SMBS: How is HDFC Bank becoming easily accessible to MSMEs through digital means? What endeavours has the bank undertaken for this sector?

SR: We are one of the top banks to have sanctioned and disbursed loans worth Rs 23,000 crore under the ECLG Scheme. We see ourselves as a beneficiary of technology and digitisation, and our focus has been to ensure that our MSME customers reap the same benefit. Today, any customer in the MSME segment can provide his basic documentation digitally. Our digital product ENet and our SME services portal let customers directly reach out to us. This also helps us in providing working capital loans, overdraft facilities, and fulfilling their other financial needs.

Another product, Trade on Net platform, helps in trading (import and export) digitally. As many 89 percent of my customers are on this platform. All these products and initiatives have supported MSMEs in their day-to-day working. 

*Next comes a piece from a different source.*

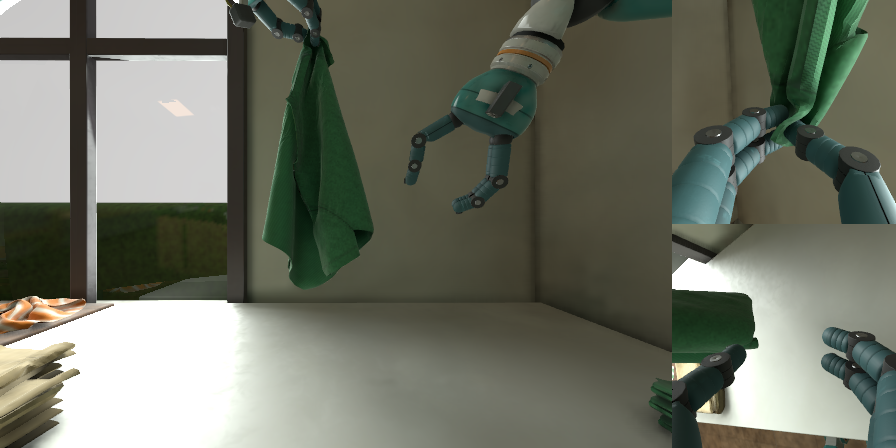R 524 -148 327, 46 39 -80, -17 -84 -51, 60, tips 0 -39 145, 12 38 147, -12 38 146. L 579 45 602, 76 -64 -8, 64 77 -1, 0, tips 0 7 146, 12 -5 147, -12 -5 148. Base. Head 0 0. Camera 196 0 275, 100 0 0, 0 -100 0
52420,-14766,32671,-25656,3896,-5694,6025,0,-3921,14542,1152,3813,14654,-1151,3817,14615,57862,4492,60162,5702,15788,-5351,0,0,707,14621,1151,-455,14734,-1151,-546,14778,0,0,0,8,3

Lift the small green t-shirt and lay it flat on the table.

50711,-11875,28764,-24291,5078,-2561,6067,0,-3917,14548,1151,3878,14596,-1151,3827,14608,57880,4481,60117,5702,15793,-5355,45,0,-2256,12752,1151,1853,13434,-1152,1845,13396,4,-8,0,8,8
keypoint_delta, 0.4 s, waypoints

As a bank, if I am able to help my customers collect payment and transact faster, it saves a lot of time for them and that is where the biggest advantage is. 

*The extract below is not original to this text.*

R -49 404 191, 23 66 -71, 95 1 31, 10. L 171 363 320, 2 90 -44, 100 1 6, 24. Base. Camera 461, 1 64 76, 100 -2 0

We have seen that customers who have used these technologies are generating profits and those who have not are suffering from certain inefficiencies.

SMBS: What are the factors you keep in mind while onboarding a customer?

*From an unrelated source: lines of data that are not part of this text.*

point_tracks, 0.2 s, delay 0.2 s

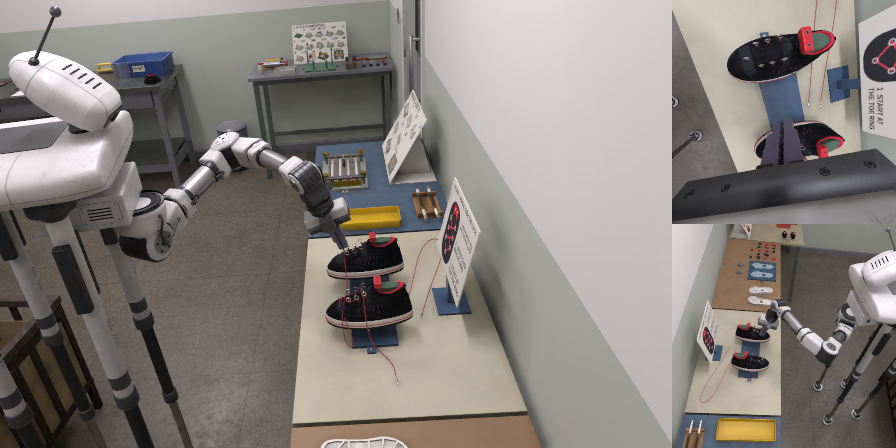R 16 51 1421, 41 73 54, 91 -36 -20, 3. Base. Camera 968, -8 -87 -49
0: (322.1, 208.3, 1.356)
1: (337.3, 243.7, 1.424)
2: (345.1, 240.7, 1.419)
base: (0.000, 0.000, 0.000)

SR: Our aim is to not just help MSMEs in financing, but also provide better guidance on their overall banking needs. We overemphasise cash flows; that is the first thing we look at before structuring loan transactions. 

We prefer customers who are able to furnish information and financial records digitally. We also say that never hide your balance sheets – no matter how good, bad, or ugly they are. 

SMBS: Will the pandemic change the way in which you assess and evaluate MSMEs?

SR: This is a very risky segment and can only change with better behaviour by these businesses. When I say this I am going by reports by the Reserve Bank of India and others by various credit rating agencies in terms of the non-performing behaviour of this particular segment. Unfortunately, their past track record has not been the best. 

But we are seeing transparency coming in. With government’s initiatives like the Goods and Services Tax (GST), the ability of a bank like ours to structure financing becomes better.

COVID-19 is a challenge but technology is the future, and MSMEs need to adapt as much as possible.  

SMBS: There are numerous digital financial enablers in our country now - fintechs, NBFCs etc. This seems to have made the MSME lending ecosystem crowded. What do you think?

SR: The fintechs that I have seen emerge in the last few years are largely catering to very small ticket requirements of MSMEs. Additionally, I believe fintechs would be constrained in providing that the kind of needs and investments that MSMEs require. 

Banks, on the other hand, are very well oiled in terms of helping MSMEs take care of their movement of money and trade facilities.

That said, fintechs are an important tool to help these small enterprises start up and create good financial behaviour. 

In times to come, I see a lot more fintechs and banks working together; there is a lot more that the two can do together. 

SMBS: Going forward, what are your plans for expanding your portfolio in MSME lending?

SR: Currently, we have four lakh customers in 545 districts in India. We plan to cover 630 MSME clusters in the coming times. Our goal is also to hasten our approval rates and be able to process a transaction (end to end) in less than a week – from the time you meet the customer to the time the money is disbursed.